Thunder rattled the windows. Lightning flashed, illuminating the photograph on her dresser: David at their wedding, crooked grin beneath that same cap. He'd loved baseball with a religious devotion, and Sarah had learned to love it through him—the crack of the bat, the seventh-inning stretch, the way statistics told stories about human persistence.

Tomorrow she'd meet with the partners. The promotion was hers if she wanted it. David would have been proud. But also?

She remembered their last conversation, hospital machines beeping in the background. He'd made her promise to keep living, not just survive.

"Don't become one of them," he'd joked, pointing at the zombie movie playing on the television. "The walking dead."

Another flash of lightning. The power flickered, died. In the darkness, Sarah reached for the cap, holding it to her face. So many decisions seemed to hinge on this moment—stay in the marriage that had become her identity, or step into something unknown, terrifying, possibly real.

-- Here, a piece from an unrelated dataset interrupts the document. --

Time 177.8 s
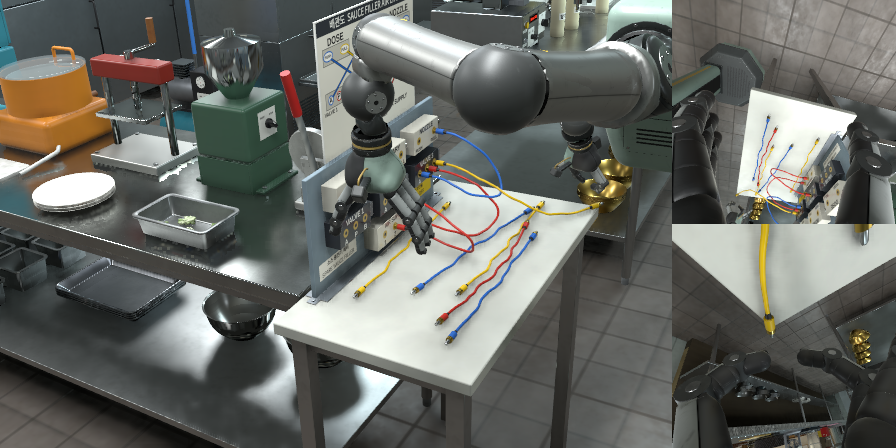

She'd met someone at a baseball game last month. Another widow. They'd sat together, strangers bound by shared absence, and talked until the stadium emptied. His name was Marcus. They'd exchanged numbers.

The sphinx in the desert had asked Oedipus what walked on four legs, then two, then three. The answer: man. Sarah felt she'd done it backwards—whole, then halved, now learning to stand again.

The phone buzzed in the dark. A text from Marcus: "Thinking of you. Storm's bad downtown."

Sarah typed back: "Thinking of you too. Making decisions."

Outside, thunder rolled like the sound of a fastball hitting a mitt. Time to choose. Time to live, not just haunt her own life.